Во всех арабских странах царили нищета и голод. Даже в Великом Каире перебои с продовольствием были постоянным явлением. Этот огромный город, в три раза больше Парижа того времени, кишел нищими, калеками, наркоманами и проститутками. Среди всеобщего убожества особенно вызывающей была поистине восточная пышность мамлюкской знати. Правоверных мусульман раздражала кричащая роскошь султанского двора. В Каире не без сарказма говорили, что даже пищу для бывших рабов готовят только в золотой посуде. Всеобщему осуждению подвергались певцы, рассказчики, поэты и музыканты, которые толпами стекались ко двору и благоденствовали за счёт сирых и убогих [109, c.190].

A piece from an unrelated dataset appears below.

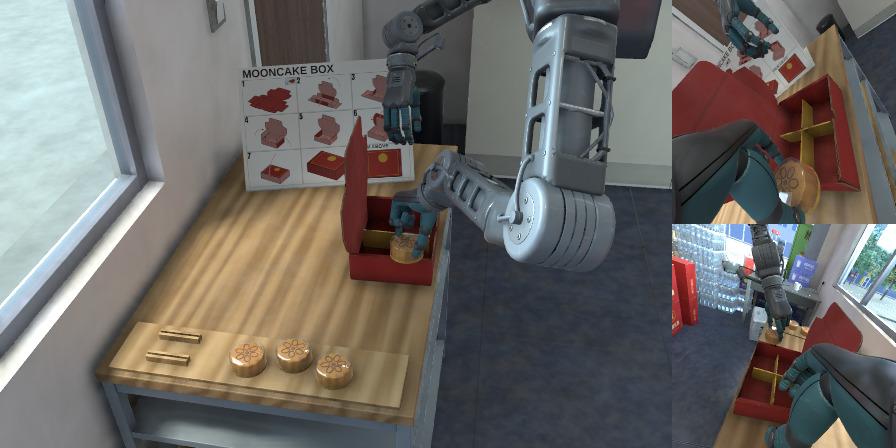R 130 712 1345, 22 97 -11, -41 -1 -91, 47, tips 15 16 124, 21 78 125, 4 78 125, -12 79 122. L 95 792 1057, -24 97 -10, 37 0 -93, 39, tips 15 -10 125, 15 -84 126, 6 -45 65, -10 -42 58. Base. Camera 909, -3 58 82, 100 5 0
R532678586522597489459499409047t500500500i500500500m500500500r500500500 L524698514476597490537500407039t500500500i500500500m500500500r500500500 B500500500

Благочестивые люди старались держаться подальше от правителей, которые уклонились от божьего пути. «Люди с добрым именем и хорошим положением в обществе - сообщает Хасан аль-Ваззан, - стыдятся поступать на службу при дворе. Они даже не согласны, чтобы их дочери выходили замуж за людей двора [57, т.1, с.235]… Мусульмане Северной Африки не только утратили веру в своих официальных руководителей, но и стали рассматривать их как нечистоплотную клику узурпаторов. Осуществление власти воспринималось как позор, её носители - как прокажённые, само общение с которыми было губительно для нравственно здоровых людей. «Из этого состояния вещей, - утверждал Хасан аль-Ваззан, - следует, что нет ни одного честного и образованного человека, который согласился бы поддерживать семейные отношения с мирскими владыками, есть с ними за одним, есть с ними за одним столом и тем более принимать от них дары и подношения. И в самом деле считается, что имущества этих господ ещё более нечисты, чем краденое» [57, т.1, с.239]. Такие же настроения господствовали в Сирии и в Египте. Абд аль-Вахзаб аш-Шаарани (1493-1565) - египетский суфий, в то время самый любимый и почитаемый в народе, писал, что «если человек получит пищу и питьё от других, из вторых или третьих рук, он должен быть уверен в том, что и эти лица приобрели эту пищу или деньги, на которые она куплена, законным путём» [43, c.171]. Поэтому он рекомендовал с особой осторожностью относиться к пище, предлагаемой «неверными, правительственными чиновниками и прочими порочными людьми» [43, c.171].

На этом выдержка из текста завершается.